The captain was below all the afternoon, and we had something
nearer to a Saturnalia than anything we had yet seen; for the
mate came into the scuppers, with a couple of boys to scrub him,
and got into a battle with them in heaving water. By unplugging
the holes, we let the soap-suds off the decks, and in a short time
had a new supply of rain water, in which we had a grand rinsing.
It was surprising to see how much soap and fresh water did for
the complexions of many of us; how much of what we supposed to
be tan and sea-blacking, we got rid of. The next day, the sun
rising clear, the ship was covered, fore and aft, with clothes
of all sorts, hanging out to dry.
As we approached the line, the wind became more easterly, and
the weather clearer, and in twenty days from San Diego, -
Saturday, May 28th, at about three P. M., with a fine breeze from
the east-south-east, we crossed the equator. In twenty-four hours
after crossing the line, which was very unusual, we took the regular
south-east trades. These winds come a little from the eastward of
south-east, and, with us, they blew directly from the east-south-
east, which was fortunate for us, for our course was south-by-west,
and we could thus go one point free. The yards were braced so that
every sail drew, from the spanker to the flying-jib; and the upper
yards being squared in a little, the fore and main top-gallant
studding-sails were set, and just drew handsomely. For twelve
days this breeze blew steadily, not varying a point, and just so
fresh that we could carry our royals; and, during the whole time,
we hardly started a brace. Such progress did we make, that at the
end of seven days from the time we took the breeze, on
Sunday, June 5th, we were in lat. 19° 29' S., and long. 118° 01' W.,
having made twelve hundred miles in seven days, very nearly
upon a taught bowline. Our good ship was getting to be herself
again, had increased her rate of sailing more than one-third since
leaving San Diego. The crew ceased complaining of her, and the
officers hove the log every two hours with evident satisfaction.

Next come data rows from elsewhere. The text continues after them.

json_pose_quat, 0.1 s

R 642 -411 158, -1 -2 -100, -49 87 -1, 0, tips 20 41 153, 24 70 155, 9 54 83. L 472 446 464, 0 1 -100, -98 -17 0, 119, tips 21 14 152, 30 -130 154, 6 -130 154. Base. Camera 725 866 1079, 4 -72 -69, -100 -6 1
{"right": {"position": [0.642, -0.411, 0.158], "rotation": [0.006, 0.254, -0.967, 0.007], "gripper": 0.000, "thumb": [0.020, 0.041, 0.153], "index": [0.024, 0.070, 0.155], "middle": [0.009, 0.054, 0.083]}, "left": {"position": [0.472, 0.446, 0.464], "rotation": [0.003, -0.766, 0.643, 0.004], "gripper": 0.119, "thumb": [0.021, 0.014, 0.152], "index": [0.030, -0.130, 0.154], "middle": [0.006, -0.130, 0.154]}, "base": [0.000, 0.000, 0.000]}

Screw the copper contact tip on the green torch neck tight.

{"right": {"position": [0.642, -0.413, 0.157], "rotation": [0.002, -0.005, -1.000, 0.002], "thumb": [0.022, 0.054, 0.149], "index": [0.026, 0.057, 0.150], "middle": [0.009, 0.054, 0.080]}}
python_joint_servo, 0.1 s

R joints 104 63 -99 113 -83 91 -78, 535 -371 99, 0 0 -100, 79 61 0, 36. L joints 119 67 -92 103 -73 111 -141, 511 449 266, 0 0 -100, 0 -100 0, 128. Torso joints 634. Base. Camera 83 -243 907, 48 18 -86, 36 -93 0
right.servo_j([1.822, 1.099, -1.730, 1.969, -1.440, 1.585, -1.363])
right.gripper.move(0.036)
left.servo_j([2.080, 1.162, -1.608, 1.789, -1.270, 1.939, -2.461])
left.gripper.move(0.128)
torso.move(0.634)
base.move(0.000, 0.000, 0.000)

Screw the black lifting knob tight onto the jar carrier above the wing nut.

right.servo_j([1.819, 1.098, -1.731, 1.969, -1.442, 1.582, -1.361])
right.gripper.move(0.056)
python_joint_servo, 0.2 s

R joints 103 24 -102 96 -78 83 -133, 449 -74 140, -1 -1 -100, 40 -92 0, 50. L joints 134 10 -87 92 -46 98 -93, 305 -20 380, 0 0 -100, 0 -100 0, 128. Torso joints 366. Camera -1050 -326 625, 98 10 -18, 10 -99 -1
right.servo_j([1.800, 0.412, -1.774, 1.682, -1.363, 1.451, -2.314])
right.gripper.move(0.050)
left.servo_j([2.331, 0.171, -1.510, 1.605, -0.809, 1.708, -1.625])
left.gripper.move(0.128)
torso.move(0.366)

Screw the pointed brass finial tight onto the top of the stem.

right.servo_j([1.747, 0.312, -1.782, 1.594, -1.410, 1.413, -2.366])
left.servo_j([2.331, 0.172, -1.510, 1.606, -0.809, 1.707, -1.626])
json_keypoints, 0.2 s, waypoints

This was glorious sailing. A steady breeze; the light trade-wind
clouds over our heads; the incomparable temperature of the Pacific,
- neither hot nor cold; a clear sun every day, and clear moon and
stars each night; and new constellations rising in the south, and
the familiar ones sinking in the north, as we went on our course,
- "stemming nightly toward the pole." Already we had sunk the north
star and the Great Bear in the northern horizon, and all hands
looked out sharp to the southward for the Magellan Clouds, which,
each succeeding night, we expected to make.